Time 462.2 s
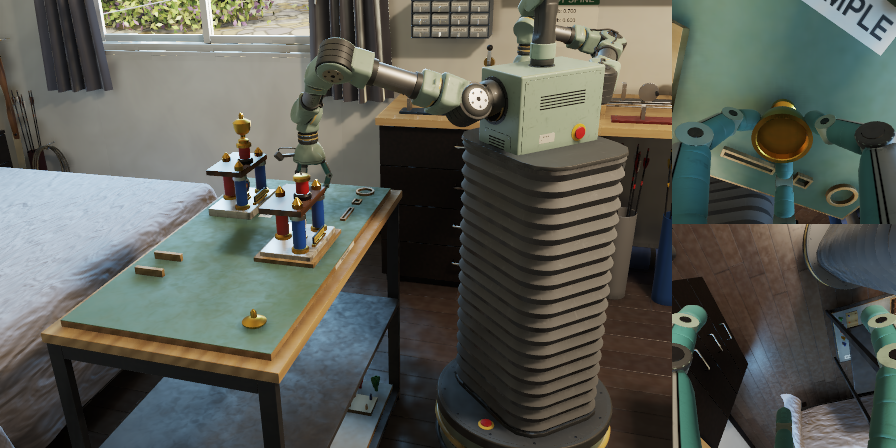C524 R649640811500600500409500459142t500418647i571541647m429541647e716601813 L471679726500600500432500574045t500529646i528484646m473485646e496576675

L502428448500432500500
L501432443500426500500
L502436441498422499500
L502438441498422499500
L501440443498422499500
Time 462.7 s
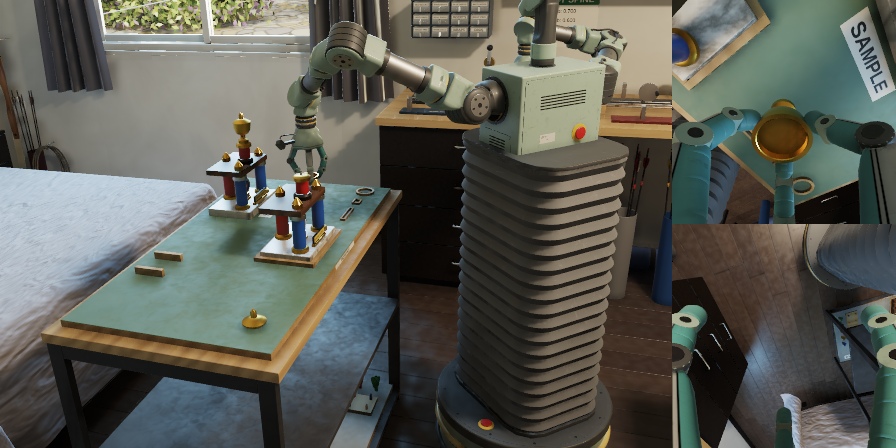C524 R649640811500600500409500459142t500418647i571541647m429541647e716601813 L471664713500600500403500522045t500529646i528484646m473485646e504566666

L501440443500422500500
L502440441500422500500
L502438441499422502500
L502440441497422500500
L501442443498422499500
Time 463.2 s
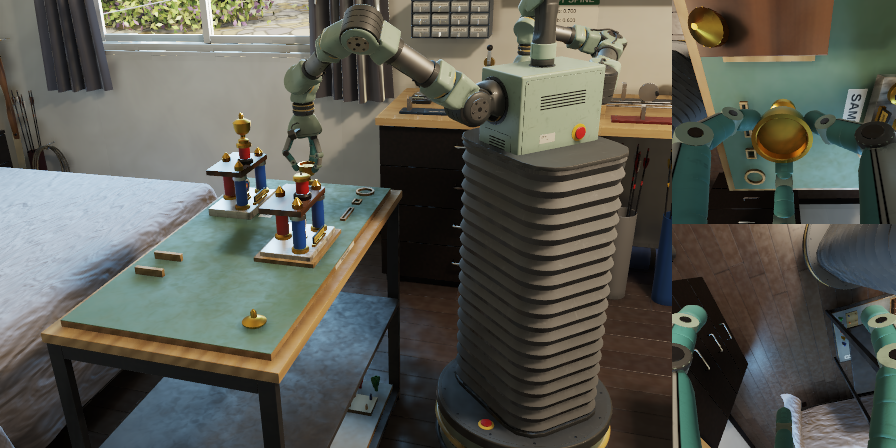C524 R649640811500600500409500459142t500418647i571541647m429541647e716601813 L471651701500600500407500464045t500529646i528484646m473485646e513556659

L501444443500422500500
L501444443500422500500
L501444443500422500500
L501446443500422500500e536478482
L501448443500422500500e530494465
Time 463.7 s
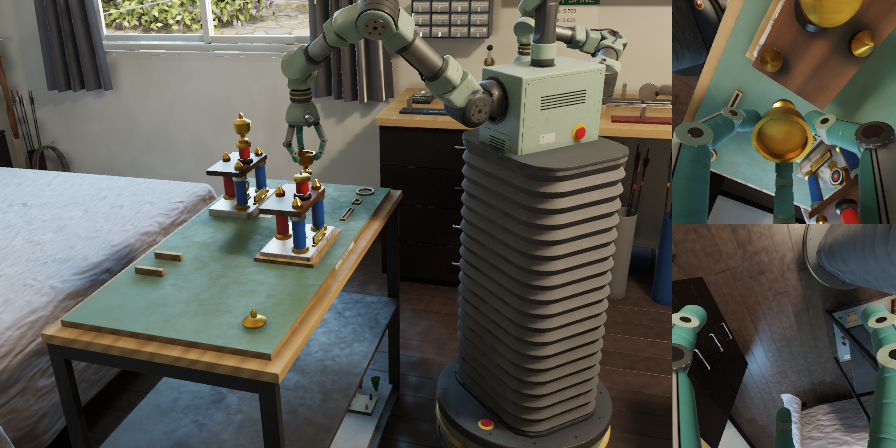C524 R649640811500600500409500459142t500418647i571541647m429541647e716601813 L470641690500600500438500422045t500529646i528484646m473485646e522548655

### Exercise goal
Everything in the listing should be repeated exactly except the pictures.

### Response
Time 462.2 s
C524 R649640811500600500409500459142t500418647i571541647m429541647e716601813 L471679726500600500432500574045t500529646i528484646m473485646e496576675

L502428448500432500500
L501432443500426500500
L502436441498422499500
L502438441498422499500
L501440443498422499500
Time 462.7 s
C524 R649640811500600500409500459142t500418647i571541647m429541647e716601813 L471664713500600500403500522045t500529646i528484646m473485646e504566666

L501440443500422500500
L502440441500422500500
L502438441499422502500
L502440441497422500500
L501442443498422499500
Time 463.2 s
C524 R649640811500600500409500459142t500418647i571541647m429541647e716601813 L471651701500600500407500464045t500529646i528484646m473485646e513556659

L501444443500422500500
L501444443500422500500
L501444443500422500500
L501446443500422500500e536478482
L501448443500422500500e530494465
Time 463.7 s
C524 R649640811500600500409500459142t500418647i571541647m429541647e716601813 L470641690500600500438500422045t500529646i528484646m473485646e522548655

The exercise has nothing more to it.